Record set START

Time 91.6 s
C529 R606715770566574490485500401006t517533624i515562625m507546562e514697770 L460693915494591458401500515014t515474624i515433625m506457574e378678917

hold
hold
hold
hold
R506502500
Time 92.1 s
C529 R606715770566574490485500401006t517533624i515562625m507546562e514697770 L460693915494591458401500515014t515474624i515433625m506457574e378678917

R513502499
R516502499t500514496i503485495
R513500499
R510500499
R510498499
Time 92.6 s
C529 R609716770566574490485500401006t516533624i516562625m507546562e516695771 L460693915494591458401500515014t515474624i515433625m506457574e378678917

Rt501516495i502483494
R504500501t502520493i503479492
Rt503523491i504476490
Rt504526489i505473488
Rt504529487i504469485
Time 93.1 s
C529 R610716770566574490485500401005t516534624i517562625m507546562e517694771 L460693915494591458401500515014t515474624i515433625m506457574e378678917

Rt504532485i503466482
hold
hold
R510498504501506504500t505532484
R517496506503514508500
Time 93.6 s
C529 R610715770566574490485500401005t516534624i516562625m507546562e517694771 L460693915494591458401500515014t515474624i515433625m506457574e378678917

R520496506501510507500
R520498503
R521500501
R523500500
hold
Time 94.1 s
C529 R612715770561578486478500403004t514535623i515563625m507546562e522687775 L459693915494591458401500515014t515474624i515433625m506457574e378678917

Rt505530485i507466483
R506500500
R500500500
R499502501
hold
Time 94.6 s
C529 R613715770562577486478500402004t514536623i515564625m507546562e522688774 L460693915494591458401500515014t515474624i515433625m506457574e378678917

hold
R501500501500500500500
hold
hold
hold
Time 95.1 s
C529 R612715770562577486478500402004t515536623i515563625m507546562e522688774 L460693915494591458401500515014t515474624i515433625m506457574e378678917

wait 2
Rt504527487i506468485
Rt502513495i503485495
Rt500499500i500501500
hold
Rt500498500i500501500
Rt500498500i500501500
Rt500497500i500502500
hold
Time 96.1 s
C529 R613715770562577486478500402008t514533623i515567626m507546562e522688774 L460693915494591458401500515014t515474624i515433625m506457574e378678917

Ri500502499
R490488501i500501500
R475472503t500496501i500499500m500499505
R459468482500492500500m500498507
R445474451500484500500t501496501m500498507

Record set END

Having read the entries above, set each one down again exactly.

Time 91.6 s
C529 R606715770566574490485500401006t517533624i515562625m507546562e514697770 L460693915494591458401500515014t515474624i515433625m506457574e378678917

hold
hold
hold
hold
R506502500
Time 92.1 s
C529 R606715770566574490485500401006t517533624i515562625m507546562e514697770 L460693915494591458401500515014t515474624i515433625m506457574e378678917

R513502499
R516502499t500514496i503485495
R513500499
R510500499
R510498499
Time 92.6 s
C529 R609716770566574490485500401006t516533624i516562625m507546562e516695771 L460693915494591458401500515014t515474624i515433625m506457574e378678917

Rt501516495i502483494
R504500501t502520493i503479492
Rt503523491i504476490
Rt504526489i505473488
Rt504529487i504469485
Time 93.1 s
C529 R610716770566574490485500401005t516534624i517562625m507546562e517694771 L460693915494591458401500515014t515474624i515433625m506457574e378678917

Rt504532485i503466482
hold
hold
R510498504501506504500t505532484
R517496506503514508500
Time 93.6 s
C529 R610715770566574490485500401005t516534624i516562625m507546562e517694771 L460693915494591458401500515014t515474624i515433625m506457574e378678917

R520496506501510507500
R520498503
R521500501
R523500500
hold
Time 94.1 s
C529 R612715770561578486478500403004t514535623i515563625m507546562e522687775 L459693915494591458401500515014t515474624i515433625m506457574e378678917

Rt505530485i507466483
R506500500
R500500500
R499502501
hold
Time 94.6 s
C529 R613715770562577486478500402004t514536623i515564625m507546562e522688774 L460693915494591458401500515014t515474624i515433625m506457574e378678917

hold
R501500501500500500500
hold
hold
hold
Time 95.1 s
C529 R612715770562577486478500402004t515536623i515563625m507546562e522688774 L460693915494591458401500515014t515474624i515433625m506457574e378678917

wait 2
Rt504527487i506468485
Rt502513495i503485495
Rt500499500i500501500
hold
Rt500498500i500501500
Rt500498500i500501500
Rt500497500i500502500
hold
Time 96.1 s
C529 R613715770562577486478500402008t514533623i515567626m507546562e522688774 L460693915494591458401500515014t515474624i515433625m506457574e378678917

Ri500502499
R490488501i500501500
R475472503t500496501i500499500m500499505
R459468482500492500500m500498507
R445474451500484500500t501496501m500498507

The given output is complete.